In the long run, the homeowner recoups that added cost in two ways: (a) He saves on federal taxes because of the deduction; (b) when he sells his home, the price is likewise inflated by the SALT deduction.

But think about the temporal effects here: This deduction, in effect, shifts wealth from the period when one is or would be forming a household to when one retires or is older.

In a culture where marriage rates and birthrates are at record lows, we should be shifting money the other way: toward people trying to get married and start families.

Here’s an economics paper that establishes that the SALT deduction drives up the cost of buying a home. Crunching numbers and controlling for other variables, the author concludes that capping the salt deduction slowed the growth of home prices. It’s reasonable to assume that uncapping this deduction would accelerate the growth of home prices.

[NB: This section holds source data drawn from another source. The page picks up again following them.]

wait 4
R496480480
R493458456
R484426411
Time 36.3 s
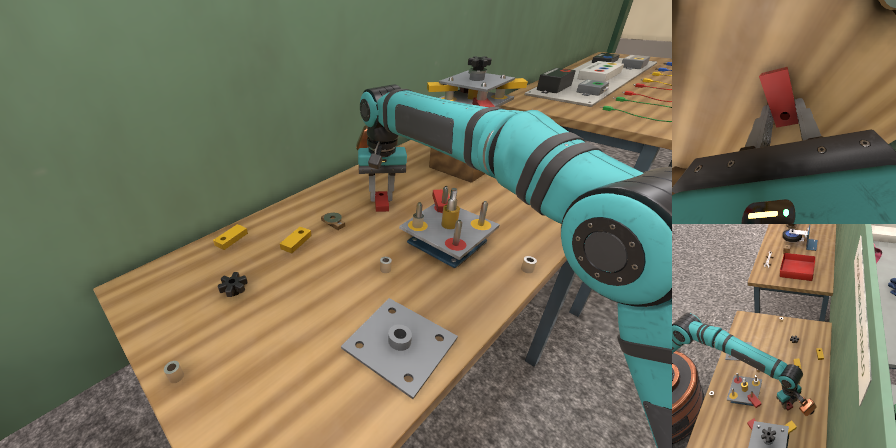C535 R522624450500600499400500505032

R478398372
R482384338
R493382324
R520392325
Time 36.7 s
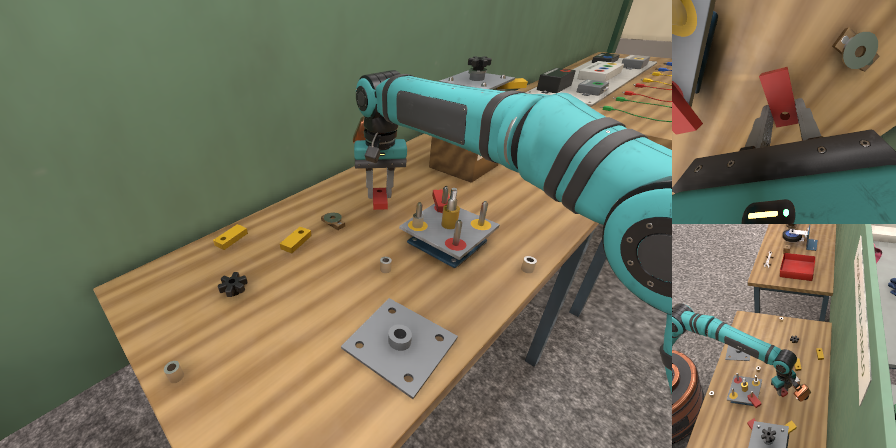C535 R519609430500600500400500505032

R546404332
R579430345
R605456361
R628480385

Yes, many upper-income people would benefit from getting a bigger tax break, but their gain would be at the expense of people who want to buy their first home and start a family. In our current culture, with a baby bust and a crisis in marriage, we should be helping the young adults rather than the already comfortable.

When asked why millennials and Generation Z are not having babies, the most common explanation is "economics." This is a vast overstatement, as these generations are not poorer than boomers or Generation X were at their age. But it is true that we have a housing shortage and that home prices affect birthrates.

We need more babies, and so we cannot afford a tax break for rich homeowners.